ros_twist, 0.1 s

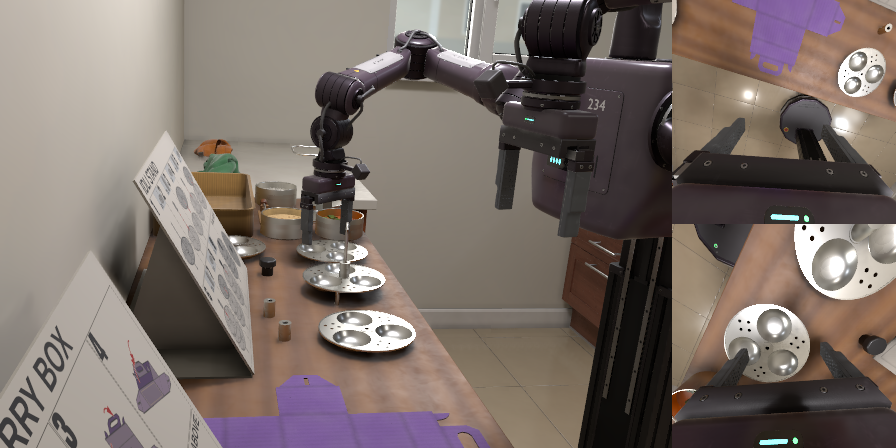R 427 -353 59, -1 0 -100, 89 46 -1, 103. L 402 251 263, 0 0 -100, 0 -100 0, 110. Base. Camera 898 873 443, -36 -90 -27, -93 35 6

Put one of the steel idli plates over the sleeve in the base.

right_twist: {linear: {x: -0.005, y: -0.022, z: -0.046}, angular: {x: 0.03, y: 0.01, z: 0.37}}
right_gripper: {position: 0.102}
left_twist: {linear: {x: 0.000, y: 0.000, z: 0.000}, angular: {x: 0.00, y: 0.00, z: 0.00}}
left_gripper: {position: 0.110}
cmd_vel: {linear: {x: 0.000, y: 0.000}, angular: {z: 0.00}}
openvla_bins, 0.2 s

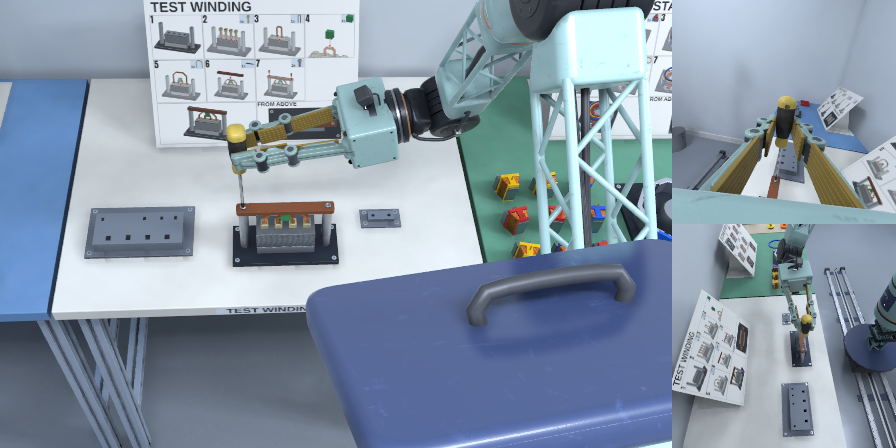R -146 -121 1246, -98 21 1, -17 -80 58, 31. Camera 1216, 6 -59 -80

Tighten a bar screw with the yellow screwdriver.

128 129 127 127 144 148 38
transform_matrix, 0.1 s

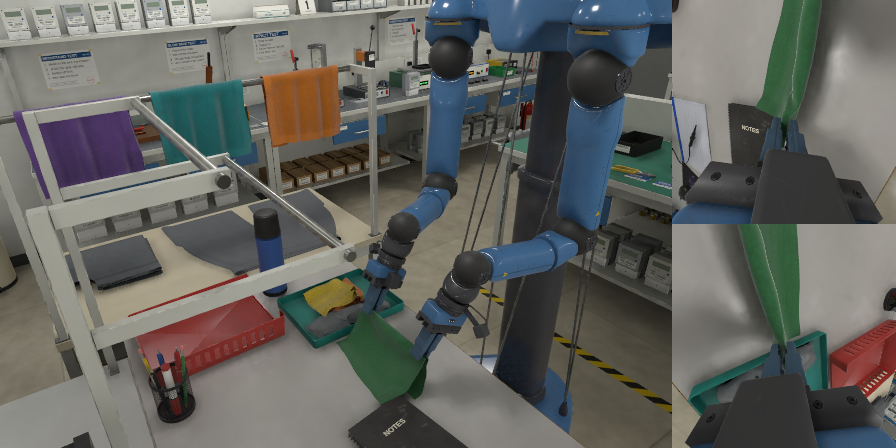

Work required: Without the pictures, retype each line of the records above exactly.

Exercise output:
ros_twist, 0.1 s

R 427 -353 59, -1 0 -100, 89 46 -1, 103. L 402 251 263, 0 0 -100, 0 -100 0, 110. Base. Camera 898 873 443, -36 -90 -27, -93 35 6

Put one of the steel idli plates over the sleeve in the base.

right_twist: {linear: {x: -0.005, y: -0.022, z: -0.046}, angular: {x: 0.03, y: 0.01, z: 0.37}}
right_gripper: {position: 0.102}
left_twist: {linear: {x: 0.000, y: 0.000, z: 0.000}, angular: {x: 0.00, y: 0.00, z: 0.00}}
left_gripper: {position: 0.110}
cmd_vel: {linear: {x: 0.000, y: 0.000}, angular: {z: 0.00}}
openvla_bins, 0.2 s

R -146 -121 1246, -98 21 1, -17 -80 58, 31. Camera 1216, 6 -59 -80

Tighten a bar screw with the yellow screwdriver.

128 129 127 127 144 148 38
transform_matrix, 0.1 s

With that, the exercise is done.